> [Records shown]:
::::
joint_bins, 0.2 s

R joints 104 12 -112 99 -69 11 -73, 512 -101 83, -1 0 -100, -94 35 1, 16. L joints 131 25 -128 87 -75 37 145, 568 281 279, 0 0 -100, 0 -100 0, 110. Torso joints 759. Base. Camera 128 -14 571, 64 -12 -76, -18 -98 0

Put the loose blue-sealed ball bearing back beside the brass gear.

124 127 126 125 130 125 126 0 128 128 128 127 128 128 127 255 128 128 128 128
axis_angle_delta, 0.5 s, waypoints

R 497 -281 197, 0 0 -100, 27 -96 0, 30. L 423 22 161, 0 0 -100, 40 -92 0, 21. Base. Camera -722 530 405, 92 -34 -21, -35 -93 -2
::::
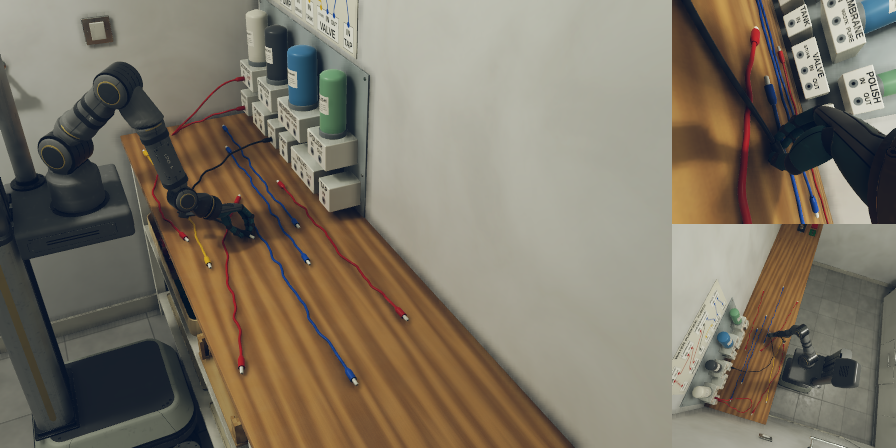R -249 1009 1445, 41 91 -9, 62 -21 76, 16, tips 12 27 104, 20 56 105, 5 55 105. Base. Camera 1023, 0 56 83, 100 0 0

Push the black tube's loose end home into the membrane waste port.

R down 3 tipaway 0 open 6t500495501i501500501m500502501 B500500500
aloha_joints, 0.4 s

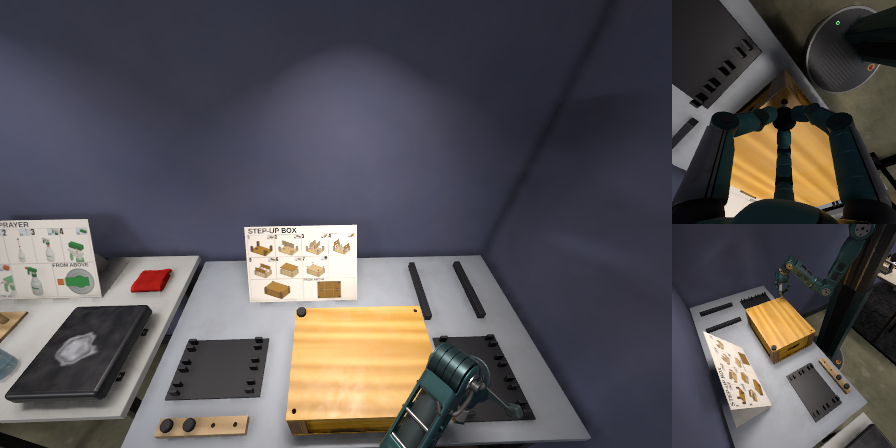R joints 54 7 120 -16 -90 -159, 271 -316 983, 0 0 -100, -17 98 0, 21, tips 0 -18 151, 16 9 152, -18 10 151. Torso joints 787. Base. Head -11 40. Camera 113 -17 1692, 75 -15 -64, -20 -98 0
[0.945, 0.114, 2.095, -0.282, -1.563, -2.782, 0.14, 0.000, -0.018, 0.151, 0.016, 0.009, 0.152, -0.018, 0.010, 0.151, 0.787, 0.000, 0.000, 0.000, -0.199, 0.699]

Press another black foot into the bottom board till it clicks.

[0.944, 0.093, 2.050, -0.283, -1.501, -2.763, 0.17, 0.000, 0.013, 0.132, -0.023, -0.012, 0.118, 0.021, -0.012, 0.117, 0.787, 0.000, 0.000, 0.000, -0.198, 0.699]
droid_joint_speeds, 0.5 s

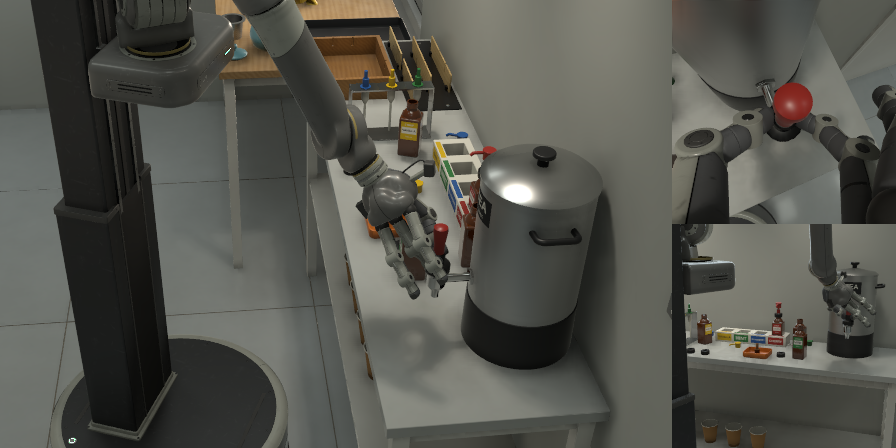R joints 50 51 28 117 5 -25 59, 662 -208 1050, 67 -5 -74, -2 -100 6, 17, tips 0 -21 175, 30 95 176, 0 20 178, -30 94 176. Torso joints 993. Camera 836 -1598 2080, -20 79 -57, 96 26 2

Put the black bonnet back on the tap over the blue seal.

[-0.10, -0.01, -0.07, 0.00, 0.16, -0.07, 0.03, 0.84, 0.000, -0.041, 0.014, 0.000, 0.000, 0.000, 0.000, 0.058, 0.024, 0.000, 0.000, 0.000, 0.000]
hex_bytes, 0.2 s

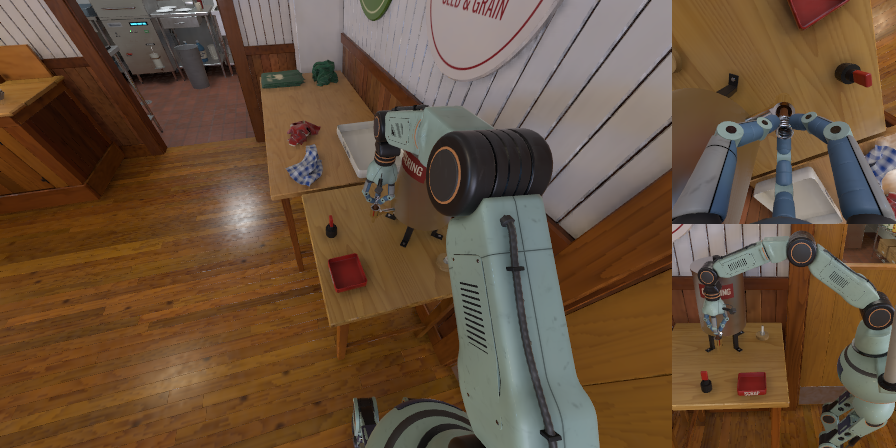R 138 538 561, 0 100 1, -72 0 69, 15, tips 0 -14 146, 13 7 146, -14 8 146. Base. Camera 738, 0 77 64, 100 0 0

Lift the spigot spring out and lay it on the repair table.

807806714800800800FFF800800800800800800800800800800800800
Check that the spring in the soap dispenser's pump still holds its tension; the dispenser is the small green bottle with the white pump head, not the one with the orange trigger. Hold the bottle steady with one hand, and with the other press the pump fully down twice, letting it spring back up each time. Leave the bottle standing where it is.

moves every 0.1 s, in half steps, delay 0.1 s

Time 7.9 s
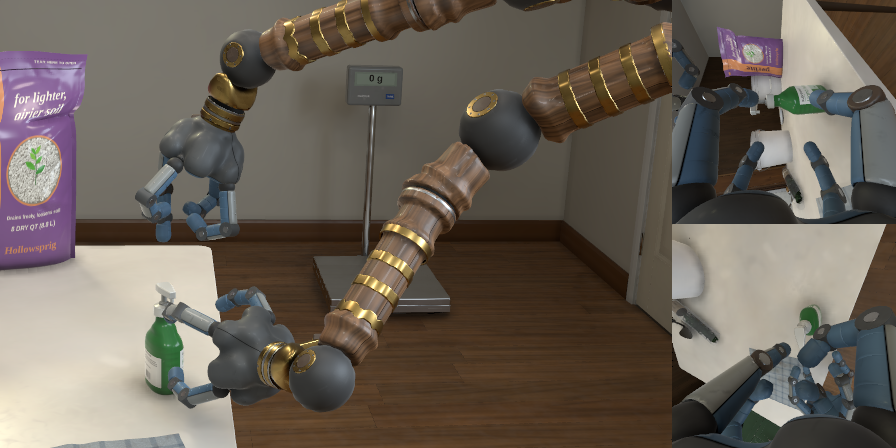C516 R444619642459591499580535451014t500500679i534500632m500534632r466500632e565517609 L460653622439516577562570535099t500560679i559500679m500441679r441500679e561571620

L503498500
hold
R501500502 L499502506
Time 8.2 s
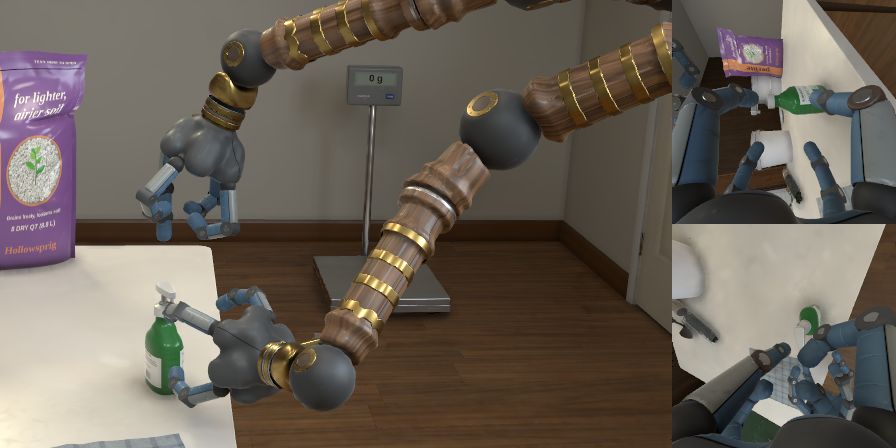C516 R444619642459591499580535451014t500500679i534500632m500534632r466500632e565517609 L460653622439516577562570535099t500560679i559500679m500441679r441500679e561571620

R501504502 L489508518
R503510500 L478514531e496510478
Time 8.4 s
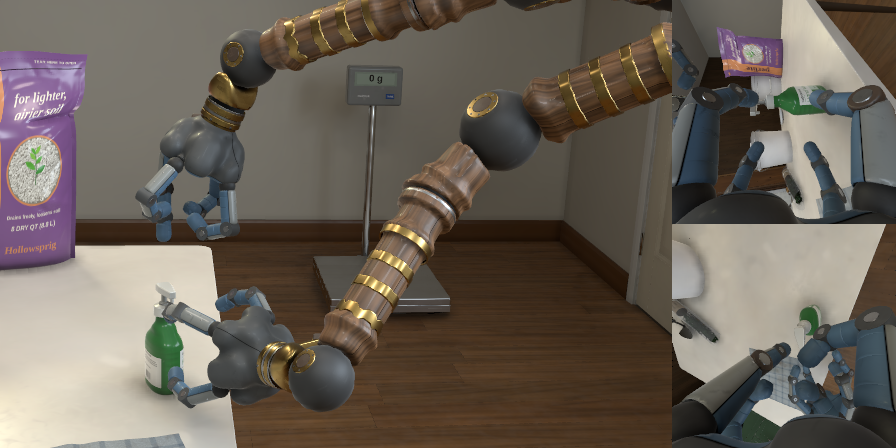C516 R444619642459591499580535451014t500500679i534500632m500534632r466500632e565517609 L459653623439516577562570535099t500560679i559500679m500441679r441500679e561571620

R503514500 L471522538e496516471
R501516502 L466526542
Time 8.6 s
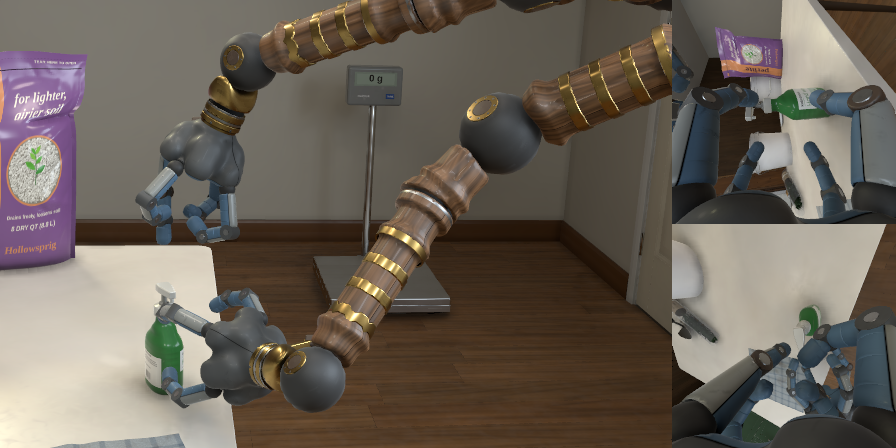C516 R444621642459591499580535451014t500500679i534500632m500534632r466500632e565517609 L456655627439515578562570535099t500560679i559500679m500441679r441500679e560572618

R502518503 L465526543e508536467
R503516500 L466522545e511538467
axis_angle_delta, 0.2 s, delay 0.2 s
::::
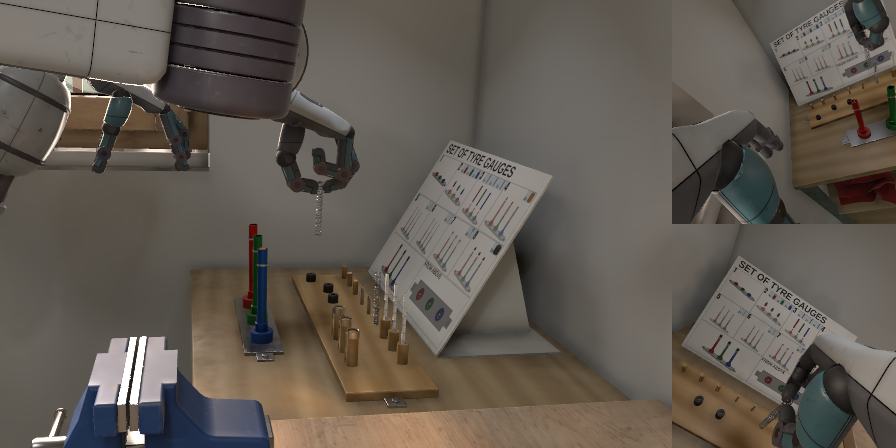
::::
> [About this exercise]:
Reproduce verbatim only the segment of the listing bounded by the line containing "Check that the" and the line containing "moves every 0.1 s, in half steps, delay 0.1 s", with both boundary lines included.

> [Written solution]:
Check that the spring in the soap dispenser's pump still holds its tension; the dispenser is the small green bottle with the white pump head, not the one with the orange trigger. Hold the bottle steady with one hand, and with the other press the pump fully down twice, letting it spring back up each time. Leave the bottle standing where it is.

moves every 0.1 s, in half steps, delay 0.1 s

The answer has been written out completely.